Which led to a flurry of long books and short pamphlets being written on all sides; witticisms were exchanged, songs composed, insults traded, and the opposing parties became embittered. Finally the eternal Demiurge imposed silence on all of them: ‘You have done well,’ he said, ‘and you have done ill – because you have plenty of intelligence, and because you are imperfect; your works will last for only a few hundred million years;7 after which, being better educated, you will do better: it belongs to me alone to make perfect and immortal things.’
So Plato taught his disciples. When he had stopped speaking, one of them said to him: ‘And then you woke up.’
The History of the Travels
of Scarmentado
Written by Himself
I was born in the city of Candia1 in 1600. My father was the Governor, and I remember that a mediocre poet named Iro,2 whose harshness was anything but mediocre, wrote some bad verses in my praise to the effect that I was directly descended from Minos; but my father subsequently falling into disgrace, he wrote other verses in which I was traced back only to Pasiphaë and her lover.3 This Iro was a wicked creature, and the most tedious rogue on the whole island.

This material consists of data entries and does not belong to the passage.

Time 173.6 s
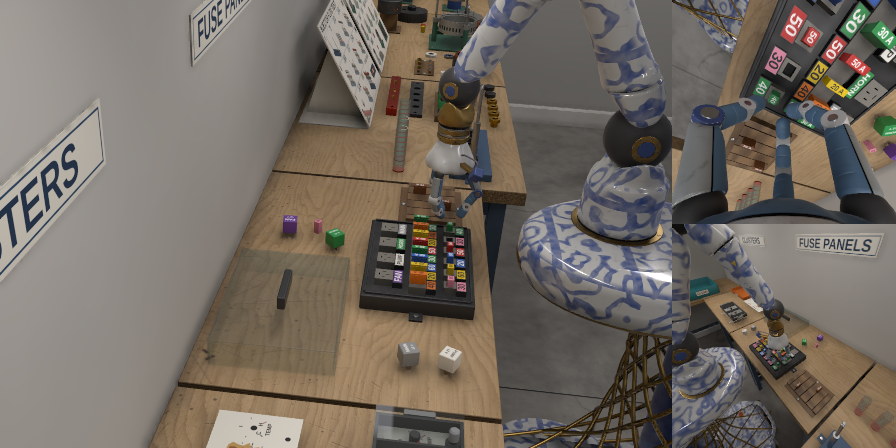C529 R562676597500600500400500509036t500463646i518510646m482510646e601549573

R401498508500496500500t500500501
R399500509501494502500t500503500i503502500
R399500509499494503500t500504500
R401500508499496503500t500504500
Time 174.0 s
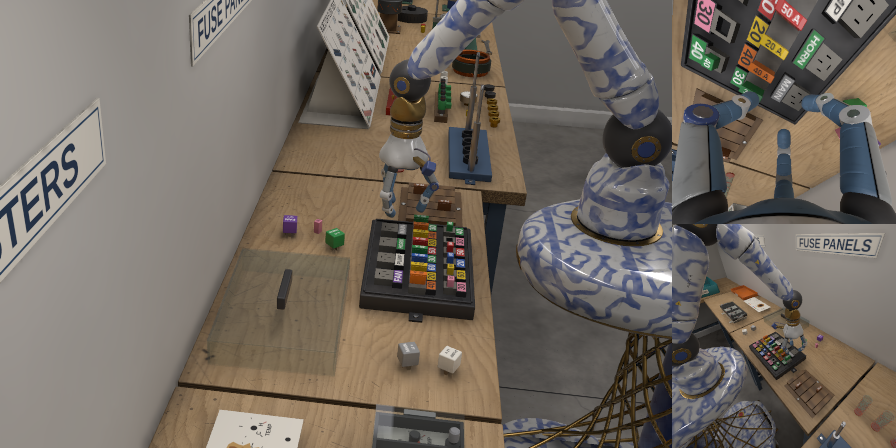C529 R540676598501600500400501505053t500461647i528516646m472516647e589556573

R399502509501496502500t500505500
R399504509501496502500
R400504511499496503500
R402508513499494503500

At the age of fifteen my father sent me to study in Rome. I arrived hoping to learn every truth: for until then I had been taught just the contrary, after the fashion of this evil world from China to the Alps. Monsignor Profundo, to whom I was recommended, was a peculiar man and one of the most redoubted scholars in the world. He would have taught me the Aristotelian Categories, and was on the point of placing me in the category of his catamites: I had a narrow escape. I saw processions, exorcisms, and a few acts of plunder. It was said, though quite falsely, that Signora Olympia,4 a person of great prudence, used to sell numerous things which should not be sold. I was at an age when all this seemed highly amusing. A young lady of very tender morals, named Signora Fatelo,5 took it into her head to fall in love with me. She was being courted by the reverend Father Poignardini and by the reverend Father Aconiti,6 both of them young professed monks of an order which no longer exists. She reconciled them by bestowing her favours on me, but at the same time I ran the risk of being excommunicated and poisoned. I left, delighted by the architecture of St Peter’s.

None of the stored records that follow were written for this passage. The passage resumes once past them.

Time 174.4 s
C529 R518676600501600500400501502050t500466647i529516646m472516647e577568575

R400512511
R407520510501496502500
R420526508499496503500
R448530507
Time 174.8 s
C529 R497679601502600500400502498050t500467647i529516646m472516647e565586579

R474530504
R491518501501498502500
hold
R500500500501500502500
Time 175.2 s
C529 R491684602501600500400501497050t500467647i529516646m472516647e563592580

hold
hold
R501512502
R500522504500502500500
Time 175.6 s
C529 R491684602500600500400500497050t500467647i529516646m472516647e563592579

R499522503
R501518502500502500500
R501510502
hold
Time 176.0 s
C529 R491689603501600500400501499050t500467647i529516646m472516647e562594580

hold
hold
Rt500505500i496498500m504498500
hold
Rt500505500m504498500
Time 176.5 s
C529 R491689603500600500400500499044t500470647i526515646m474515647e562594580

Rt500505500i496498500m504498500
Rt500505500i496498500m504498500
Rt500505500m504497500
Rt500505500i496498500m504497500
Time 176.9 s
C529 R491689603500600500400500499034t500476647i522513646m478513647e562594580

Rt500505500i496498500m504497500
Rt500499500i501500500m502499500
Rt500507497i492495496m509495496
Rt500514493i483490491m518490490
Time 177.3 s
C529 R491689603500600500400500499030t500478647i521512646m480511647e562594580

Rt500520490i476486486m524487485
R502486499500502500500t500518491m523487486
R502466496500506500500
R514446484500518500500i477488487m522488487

I travelled in France; it was during the reign of Louis the Just.7 The first question I was asked was if I should like for my lunch a small portion of the maréchal d’Ancre, whose flesh had been roasted by the populace and was being distributed very cheaply to whoever wanted it.8
This state was continually in the grip of civil wars, sometimes over a place in the Cabinet, sometimes over a couple of controversial pages. For more than sixty years this fire, at times smothered and at other times violently fanned, had been ravaging these beautiful climes. Such were the liberties of the Gallican church. ‘Alas,’ I said, ‘this people was nevertheless born gentle; what can have diverted them thus from their innate character? They make jokes, and then they organize the St Bartholomew Massacres.9 Happy the times when they are only joking!’
I crossed over to England: there the same quarrels excited the same fury. Devout Catholics had resolved, for the good of the Church, to blow up with gunpowder the King, the Royal Family and the entire Parliament, and to rid England of these heretics.10 I was shown the square where the blessed Queen Mary,11 daughter of Henry VIII, had burned more than five hundred of her subjects. An Irish priest assured me that this was a very good thing: first, because those who were burned were English; second, because they never used holy water and did not believe in St Patrick’s well.12 He was particularly astonished that Queen Mary had not yet been canonized; but he hoped she soon would be, when the Cardinal Nephew13 had a little more leisure.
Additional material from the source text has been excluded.